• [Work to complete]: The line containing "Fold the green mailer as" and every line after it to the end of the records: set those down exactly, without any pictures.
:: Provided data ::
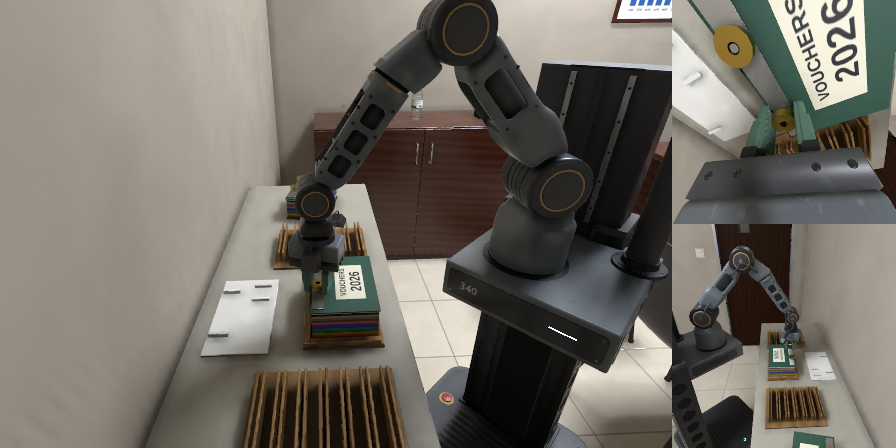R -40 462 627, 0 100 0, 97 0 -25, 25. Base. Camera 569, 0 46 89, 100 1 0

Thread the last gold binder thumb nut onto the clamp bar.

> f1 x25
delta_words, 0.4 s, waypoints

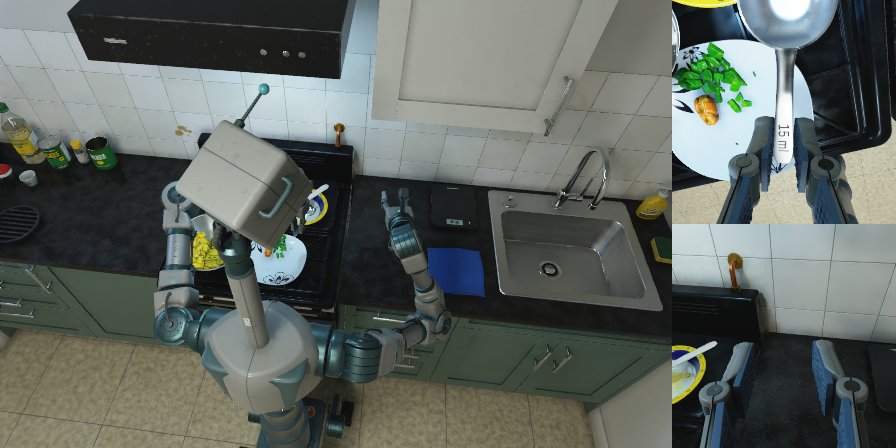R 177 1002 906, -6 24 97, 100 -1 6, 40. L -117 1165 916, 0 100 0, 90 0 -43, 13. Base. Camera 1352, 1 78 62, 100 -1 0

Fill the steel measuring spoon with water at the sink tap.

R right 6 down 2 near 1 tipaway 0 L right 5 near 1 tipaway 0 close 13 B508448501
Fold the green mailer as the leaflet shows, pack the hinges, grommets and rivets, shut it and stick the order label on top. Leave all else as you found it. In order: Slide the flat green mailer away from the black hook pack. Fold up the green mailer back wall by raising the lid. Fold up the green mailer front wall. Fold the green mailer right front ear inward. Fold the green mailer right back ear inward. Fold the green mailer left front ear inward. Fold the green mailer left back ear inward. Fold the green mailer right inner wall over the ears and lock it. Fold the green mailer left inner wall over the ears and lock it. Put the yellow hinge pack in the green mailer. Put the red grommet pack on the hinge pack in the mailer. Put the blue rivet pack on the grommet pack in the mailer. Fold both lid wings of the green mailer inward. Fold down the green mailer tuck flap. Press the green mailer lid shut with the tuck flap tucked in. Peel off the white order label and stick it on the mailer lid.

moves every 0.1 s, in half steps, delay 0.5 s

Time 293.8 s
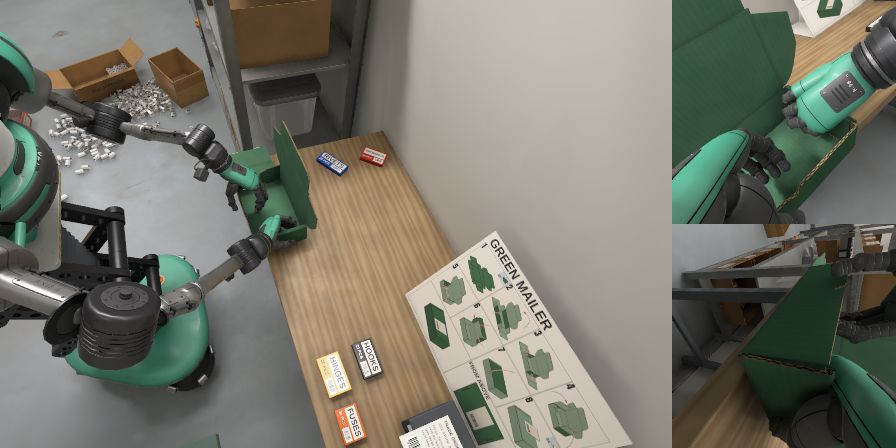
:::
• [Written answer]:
Fold the green mailer as the leaflet shows, pack the hinges, grommets and rivets, shut it and stick the order label on top. Leave all else as you found it. In order: Slide the flat green mailer away from the black hook pack. Fold up the green mailer back wall by raising the lid. Fold up the green mailer front wall. Fold the green mailer right front ear inward. Fold the green mailer right back ear inward. Fold the green mailer left front ear inward. Fold the green mailer left back ear inward. Fold the green mailer right inner wall over the ears and lock it. Fold the green mailer left inner wall over the ears and lock it. Put the yellow hinge pack in the green mailer. Put the red grommet pack on the hinge pack in the mailer. Put the blue rivet pack on the grommet pack in the mailer. Fold both lid wings of the green mailer inward. Fold down the green mailer tuck flap. Press the green mailer lid shut with the tuck flap tucked in. Peel off the white order label and stick it on the mailer lid.

moves every 0.1 s, in half steps, delay 0.5 s

Time 293.8 s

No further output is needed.